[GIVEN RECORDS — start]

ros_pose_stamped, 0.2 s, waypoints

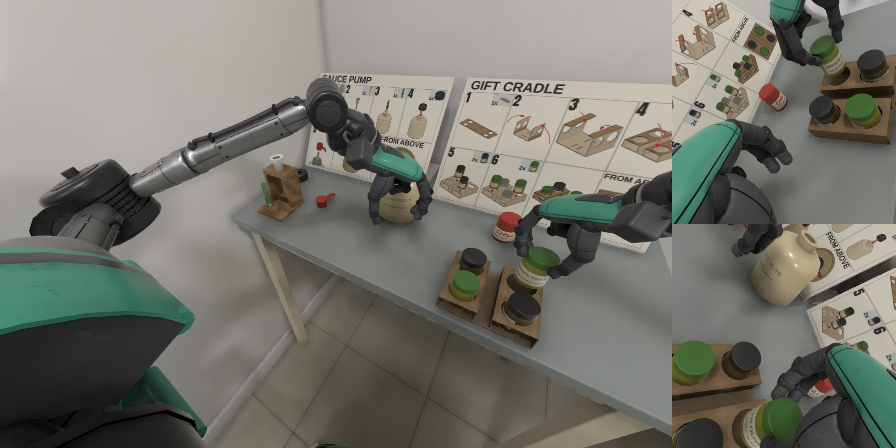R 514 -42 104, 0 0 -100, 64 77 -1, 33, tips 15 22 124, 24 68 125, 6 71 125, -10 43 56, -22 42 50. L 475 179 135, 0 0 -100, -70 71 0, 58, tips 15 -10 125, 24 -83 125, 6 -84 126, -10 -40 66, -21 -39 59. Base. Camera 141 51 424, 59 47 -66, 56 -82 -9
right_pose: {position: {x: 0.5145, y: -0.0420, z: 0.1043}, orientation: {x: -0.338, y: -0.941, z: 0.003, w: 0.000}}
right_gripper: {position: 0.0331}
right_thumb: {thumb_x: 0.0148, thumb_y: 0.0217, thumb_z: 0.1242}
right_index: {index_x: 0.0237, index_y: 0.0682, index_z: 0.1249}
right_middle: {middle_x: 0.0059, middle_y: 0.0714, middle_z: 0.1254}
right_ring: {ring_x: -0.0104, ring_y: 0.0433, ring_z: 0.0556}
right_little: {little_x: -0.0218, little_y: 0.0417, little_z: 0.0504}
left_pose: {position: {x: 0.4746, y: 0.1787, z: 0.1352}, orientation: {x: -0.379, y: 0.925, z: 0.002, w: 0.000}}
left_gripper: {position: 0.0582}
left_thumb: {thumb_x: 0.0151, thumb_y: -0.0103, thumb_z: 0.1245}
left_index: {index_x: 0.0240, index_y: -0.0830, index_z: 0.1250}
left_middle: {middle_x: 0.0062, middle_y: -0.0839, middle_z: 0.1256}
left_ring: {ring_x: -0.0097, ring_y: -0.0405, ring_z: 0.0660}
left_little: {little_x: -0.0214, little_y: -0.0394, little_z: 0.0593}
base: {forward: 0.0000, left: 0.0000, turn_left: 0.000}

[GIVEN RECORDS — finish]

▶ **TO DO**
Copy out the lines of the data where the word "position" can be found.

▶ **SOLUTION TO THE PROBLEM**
right_pose: {position: {x: 0.5145, y: -0.0420, z: 0.1043}, orientation: {x: -0.338, y: -0.941, z: 0.003, w: 0.000}}
right_gripper: {position: 0.0331}
left_pose: {position: {x: 0.4746, y: 0.1787, z: 0.1352}, orientation: {x: -0.379, y: 0.925, z: 0.002, w: 0.000}}
left_gripper: {position: 0.0582}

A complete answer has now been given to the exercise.